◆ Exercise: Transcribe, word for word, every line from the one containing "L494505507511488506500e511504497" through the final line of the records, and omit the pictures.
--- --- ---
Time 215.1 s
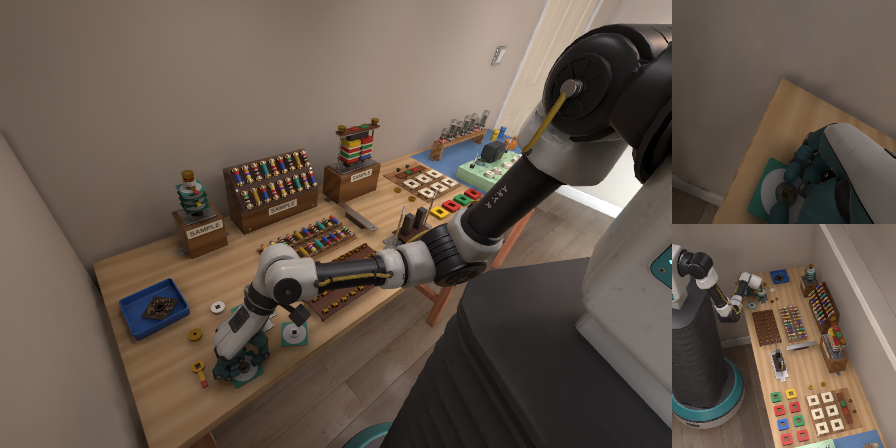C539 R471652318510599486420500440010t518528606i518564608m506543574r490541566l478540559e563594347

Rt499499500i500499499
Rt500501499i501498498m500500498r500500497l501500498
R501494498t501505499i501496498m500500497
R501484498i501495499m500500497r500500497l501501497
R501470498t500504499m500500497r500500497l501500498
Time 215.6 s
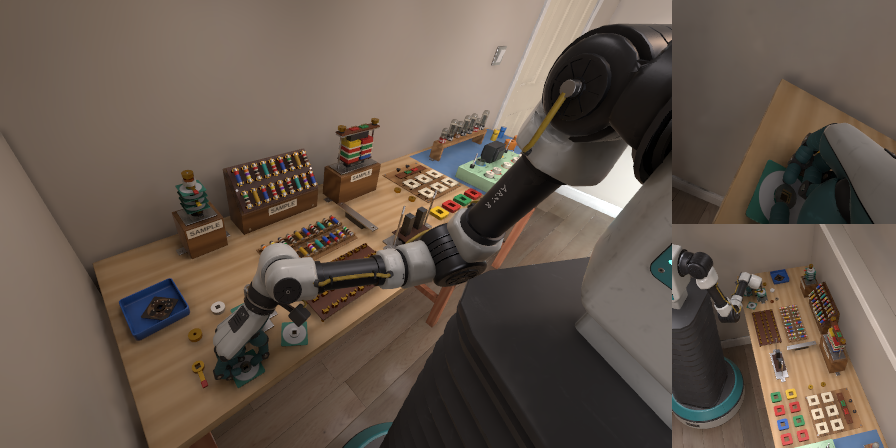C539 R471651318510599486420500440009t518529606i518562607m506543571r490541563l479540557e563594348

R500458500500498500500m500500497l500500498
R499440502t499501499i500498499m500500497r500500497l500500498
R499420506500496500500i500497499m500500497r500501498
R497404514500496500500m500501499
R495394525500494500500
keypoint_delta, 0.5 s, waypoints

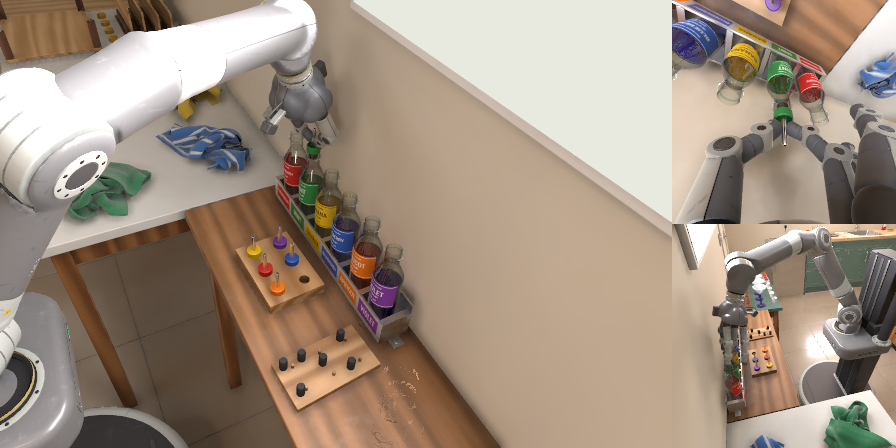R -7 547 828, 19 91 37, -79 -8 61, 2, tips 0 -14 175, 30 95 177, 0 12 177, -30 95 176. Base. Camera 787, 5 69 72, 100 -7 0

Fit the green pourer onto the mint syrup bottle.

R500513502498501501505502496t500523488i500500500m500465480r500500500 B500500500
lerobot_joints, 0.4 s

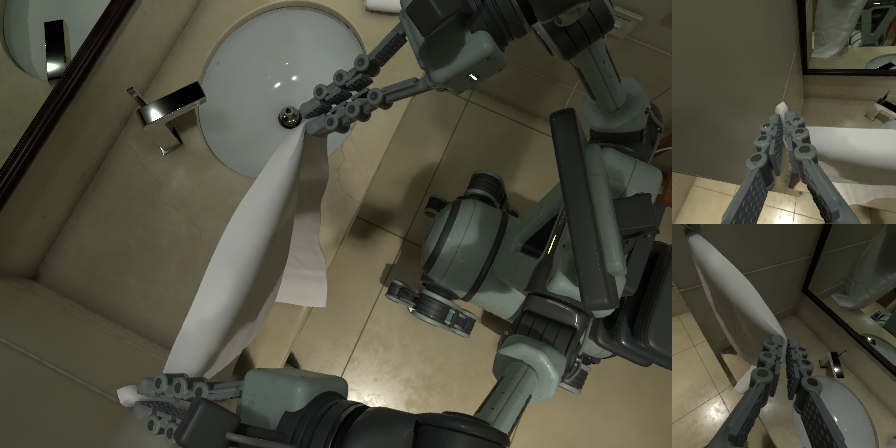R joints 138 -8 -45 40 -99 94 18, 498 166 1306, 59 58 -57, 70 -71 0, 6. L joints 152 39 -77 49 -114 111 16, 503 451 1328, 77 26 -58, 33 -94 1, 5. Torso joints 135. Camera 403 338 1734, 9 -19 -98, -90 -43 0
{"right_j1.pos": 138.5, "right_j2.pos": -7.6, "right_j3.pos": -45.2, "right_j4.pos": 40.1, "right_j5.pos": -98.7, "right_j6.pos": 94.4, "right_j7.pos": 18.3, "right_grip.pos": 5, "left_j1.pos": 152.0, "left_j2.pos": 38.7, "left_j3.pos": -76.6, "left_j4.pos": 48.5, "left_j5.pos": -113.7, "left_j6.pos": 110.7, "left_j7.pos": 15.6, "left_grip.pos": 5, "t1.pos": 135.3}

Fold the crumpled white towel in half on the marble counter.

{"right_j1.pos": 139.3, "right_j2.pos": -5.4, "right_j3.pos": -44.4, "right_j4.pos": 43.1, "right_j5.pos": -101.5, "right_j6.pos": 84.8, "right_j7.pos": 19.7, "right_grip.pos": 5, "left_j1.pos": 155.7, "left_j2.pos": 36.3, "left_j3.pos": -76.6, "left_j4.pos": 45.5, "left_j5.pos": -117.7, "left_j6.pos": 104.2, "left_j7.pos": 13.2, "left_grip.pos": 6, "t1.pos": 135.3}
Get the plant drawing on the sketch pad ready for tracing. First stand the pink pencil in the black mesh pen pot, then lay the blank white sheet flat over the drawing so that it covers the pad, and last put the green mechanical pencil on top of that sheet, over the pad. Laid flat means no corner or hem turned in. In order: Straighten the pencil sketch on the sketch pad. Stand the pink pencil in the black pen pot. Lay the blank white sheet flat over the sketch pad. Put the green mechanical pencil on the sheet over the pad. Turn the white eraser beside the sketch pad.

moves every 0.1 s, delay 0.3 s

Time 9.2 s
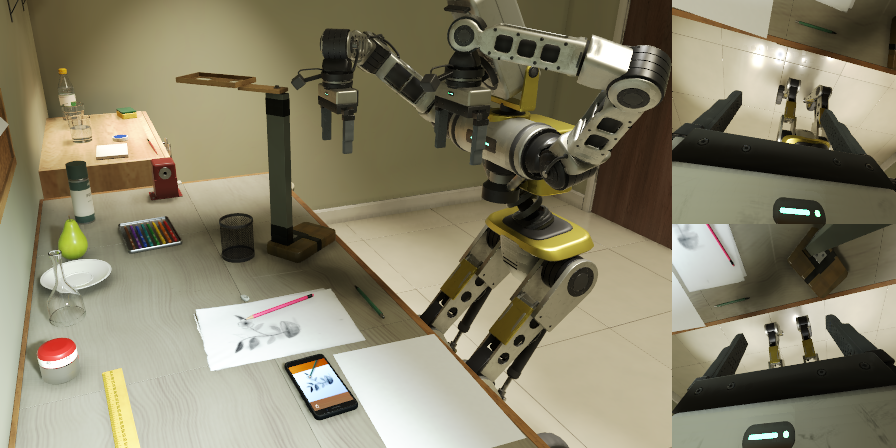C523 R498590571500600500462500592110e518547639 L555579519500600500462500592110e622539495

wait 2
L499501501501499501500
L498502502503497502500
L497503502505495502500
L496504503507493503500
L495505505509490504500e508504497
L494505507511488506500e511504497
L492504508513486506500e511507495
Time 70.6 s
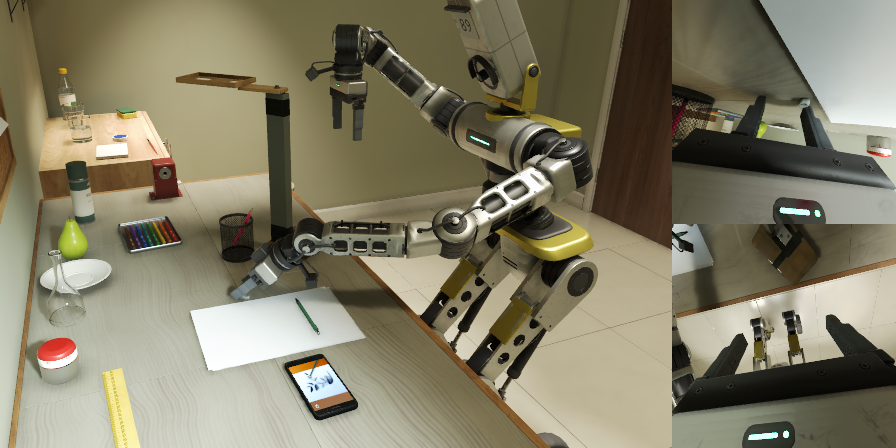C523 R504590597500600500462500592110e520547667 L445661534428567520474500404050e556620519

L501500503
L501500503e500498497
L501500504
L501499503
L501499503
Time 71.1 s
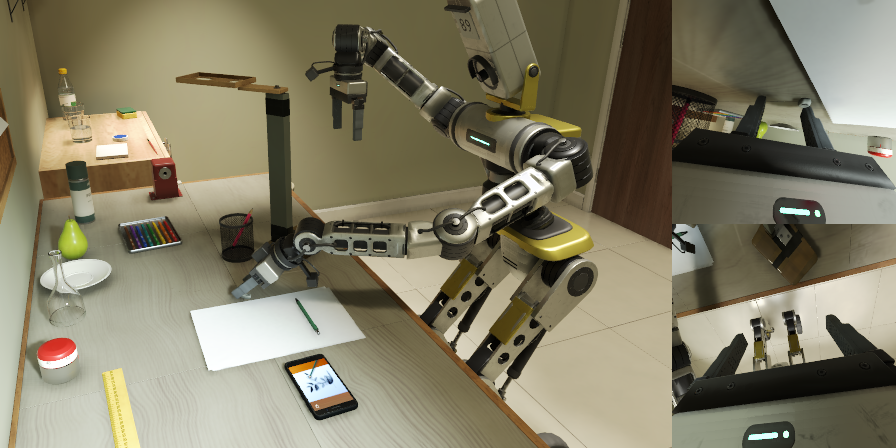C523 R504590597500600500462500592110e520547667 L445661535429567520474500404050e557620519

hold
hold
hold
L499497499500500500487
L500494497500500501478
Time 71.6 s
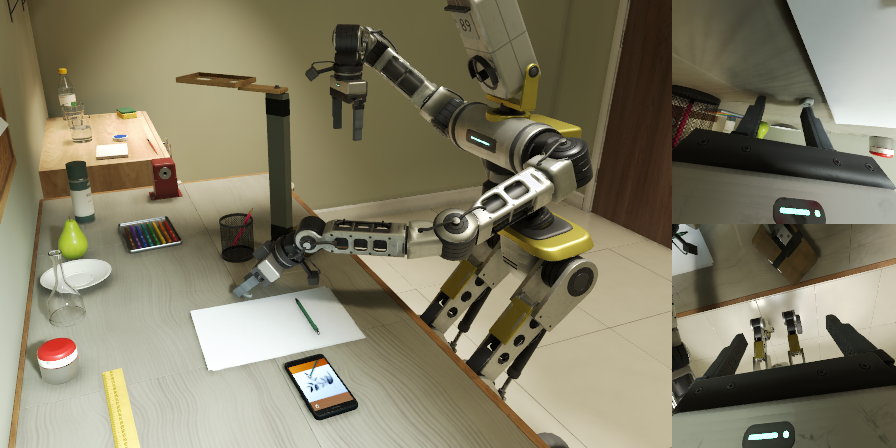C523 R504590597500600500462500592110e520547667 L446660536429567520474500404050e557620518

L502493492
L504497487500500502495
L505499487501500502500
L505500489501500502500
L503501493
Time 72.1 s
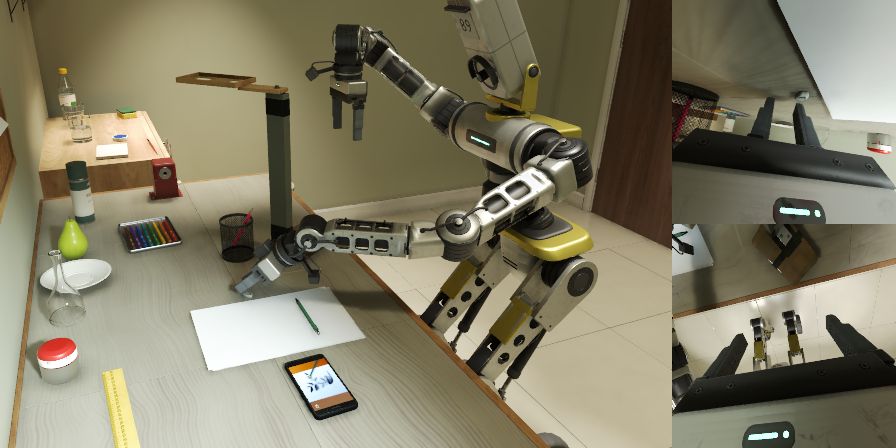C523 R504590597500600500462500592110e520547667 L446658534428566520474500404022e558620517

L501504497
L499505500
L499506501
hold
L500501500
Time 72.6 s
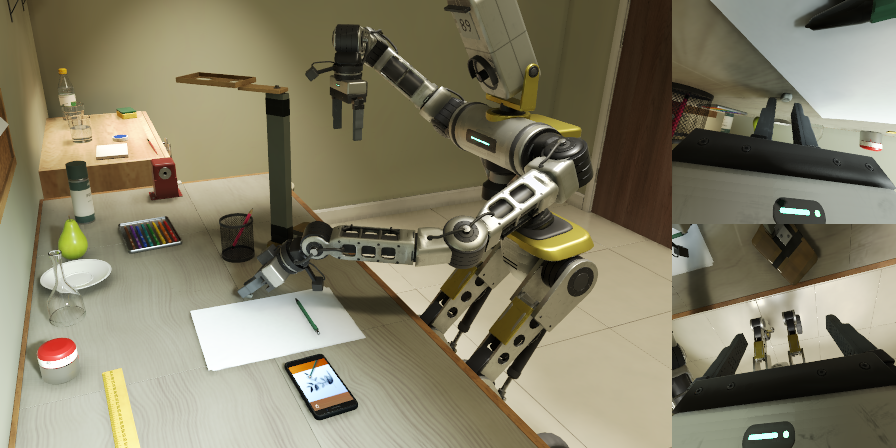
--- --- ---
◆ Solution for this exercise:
L494505507511488506500e511504497
L492504508513486506500e511507495
Time 70.6 s
C523 R504590597500600500462500592110e520547667 L445661534428567520474500404050e556620519

L501500503
L501500503e500498497
L501500504
L501499503
L501499503
Time 71.1 s
C523 R504590597500600500462500592110e520547667 L445661535429567520474500404050e557620519

hold
hold
hold
L499497499500500500487
L500494497500500501478
Time 71.6 s
C523 R504590597500600500462500592110e520547667 L446660536429567520474500404050e557620518

L502493492
L504497487500500502495
L505499487501500502500
L505500489501500502500
L503501493
Time 72.1 s
C523 R504590597500600500462500592110e520547667 L446658534428566520474500404022e558620517

L501504497
L499505500
L499506501
hold
L500501500
Time 72.6 s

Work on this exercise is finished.